Sakura Sports CEO: The influence of AI in LatAm gaming
Matt Strachan, CEO and Founder of Sakura Sports, discusses the nuanced influence of AI-led sponsorship within the regulated LatAm market and beyond.
It’s fair to say, much like in every other walk of life, artificial intelligence has become the sports industry’s new obsession – the great hope for making everything faster, smarter, more efficient and more profitable.
But here’s the truth: AI won’t save sponsorship. It will expose it.
Across LatAm and South America, betting sponsorships are booming. Brazil’s regulatory changes have opened the floodgates. Other markets, from Mexico to Colombia to Peru, are following suit. Yet amid the excitement, too many brands are still doing the same old thing; buying exposure and calling it strategy.
For decades, sponsorship decisions have relied on instinct. ‘That club has reach.’ ‘That sport gets airtime.’ But gut feeling doesn’t guarantee a return on investment. Far from it. AI flips the script. It analyzes fan data, engagement trends, digital sentiment and even purchase behavior, to identify what really drives value. It reveals who the fans are, what they respond to and how sponsorship actually influences them.
In regions like LatAm and South America, where sports culture is rich, digital engagement is high and brand trust is fragile – precision matters more than ever. The beauty (and danger) of AI is that it doesn’t just make sponsorships smarter; it makes them visible.
That’s why lazy sponsorships will be the first casualties of this new era. When everyone has access to the same data, it’s the creative strategy and authentic fan connection that make the difference. And no region better captures the collision of opportunity and accountability than LatAm and South America.
Brazil is the clearest proof-point. The market has moved from a grey, anyone-can -play environment to a formalized system where operators must prove they deserve to be there. Commercially, the opportunity is huge. H2 Gambling Capital estimates Brazil generated around BR24bn ($4.47bn) in online sports betting and iGaming GGR for 2024, with the regulated market projected to rise to roughly BR31bn in 2025 as licensing accelerates and enforcement against offshore operators increases.

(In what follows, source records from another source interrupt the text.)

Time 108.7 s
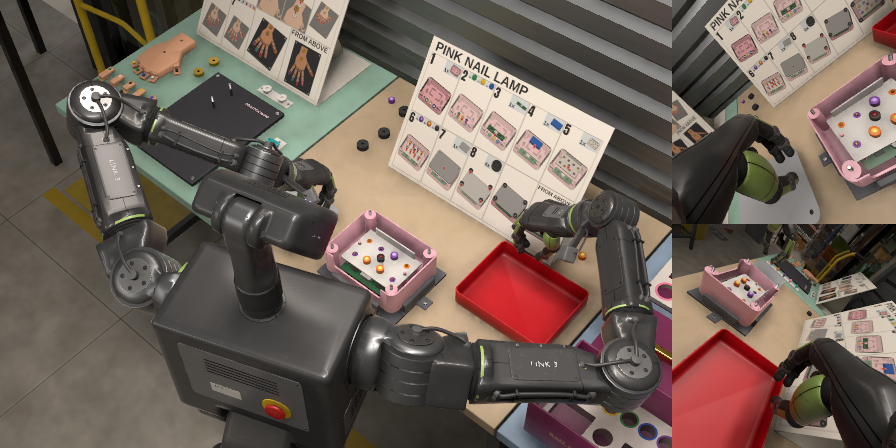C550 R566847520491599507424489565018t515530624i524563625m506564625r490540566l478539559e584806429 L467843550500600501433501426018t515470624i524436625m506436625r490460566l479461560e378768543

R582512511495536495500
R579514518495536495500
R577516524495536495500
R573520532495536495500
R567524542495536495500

This is exactly where AI becomes a spotlight. In a fast-formalizing market like Brazil, AI won’t just reveal weak sponsorship thinking – it will quantify it in front of regulators, rights-holders and fans. Brands will need to demonstrate that partnerships drive measurable outcomes: customer acquisition, retention, trust uplift and safer play. The winners won’t be the ones shouting the loudest; they’ll be the ones using AI to localize quickly, protect credibility and prove real impact beyond logo exposure.
Brazil’s new regulatory framework has unlocked billions in potential revenue. Other countries will soon offer the same opportunity. The region is young, mobile-first and fan-obsessed – the perfect environment for innovation. But that same passion brings pressure. Fans here expect authenticity, innovation and respect – which means that brands can’t copy-paste European sponsorship models. They have to listen to the data, and to the audience, as customer acquisition is one thing – retention is another!
At Sakura Sports, we’ve seen AI used both brilliantly and badly. The difference isn’t in the tech; it’s the intent.